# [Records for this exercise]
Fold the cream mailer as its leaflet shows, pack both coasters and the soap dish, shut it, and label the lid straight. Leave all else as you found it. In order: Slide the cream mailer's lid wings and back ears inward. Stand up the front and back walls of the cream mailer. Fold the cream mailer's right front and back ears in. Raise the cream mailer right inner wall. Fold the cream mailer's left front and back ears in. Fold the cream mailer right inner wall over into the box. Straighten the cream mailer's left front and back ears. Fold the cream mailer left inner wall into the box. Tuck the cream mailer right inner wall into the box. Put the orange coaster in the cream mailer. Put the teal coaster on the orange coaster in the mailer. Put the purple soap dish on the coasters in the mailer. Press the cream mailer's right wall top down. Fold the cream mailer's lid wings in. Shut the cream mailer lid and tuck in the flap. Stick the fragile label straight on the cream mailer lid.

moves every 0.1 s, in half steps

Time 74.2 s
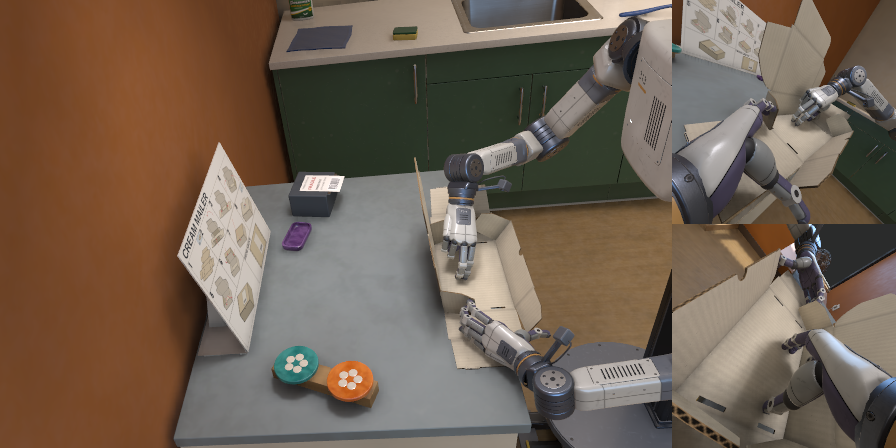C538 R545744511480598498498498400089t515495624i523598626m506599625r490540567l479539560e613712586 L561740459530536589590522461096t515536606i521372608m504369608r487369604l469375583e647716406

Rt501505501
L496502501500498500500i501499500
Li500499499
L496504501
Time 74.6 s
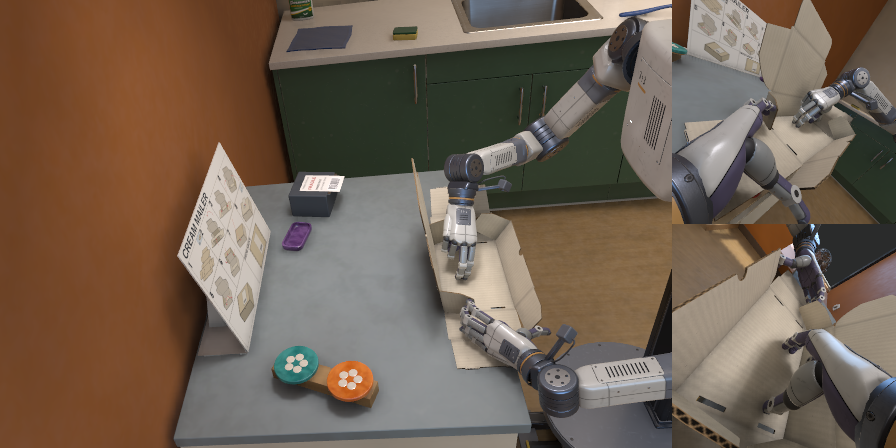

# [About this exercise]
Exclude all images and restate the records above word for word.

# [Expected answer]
Fold the cream mailer as its leaflet shows, pack both coasters and the soap dish, shut it, and label the lid straight. Leave all else as you found it. In order: Slide the cream mailer's lid wings and back ears inward. Stand up the front and back walls of the cream mailer. Fold the cream mailer's right front and back ears in. Raise the cream mailer right inner wall. Fold the cream mailer's left front and back ears in. Fold the cream mailer right inner wall over into the box. Straighten the cream mailer's left front and back ears. Fold the cream mailer left inner wall into the box. Tuck the cream mailer right inner wall into the box. Put the orange coaster in the cream mailer. Put the teal coaster on the orange coaster in the mailer. Put the purple soap dish on the coasters in the mailer. Press the cream mailer's right wall top down. Fold the cream mailer's lid wings in. Shut the cream mailer lid and tuck in the flap. Stick the fragile label straight on the cream mailer lid.

moves every 0.1 s, in half steps

Time 74.2 s
C538 R545744511480598498498498400089t515495624i523598626m506599625r490540567l479539560e613712586 L561740459530536589590522461096t515536606i521372608m504369608r487369604l469375583e647716406

Rt501505501
L496502501500498500500i501499500
Li500499499
L496504501
Time 74.6 s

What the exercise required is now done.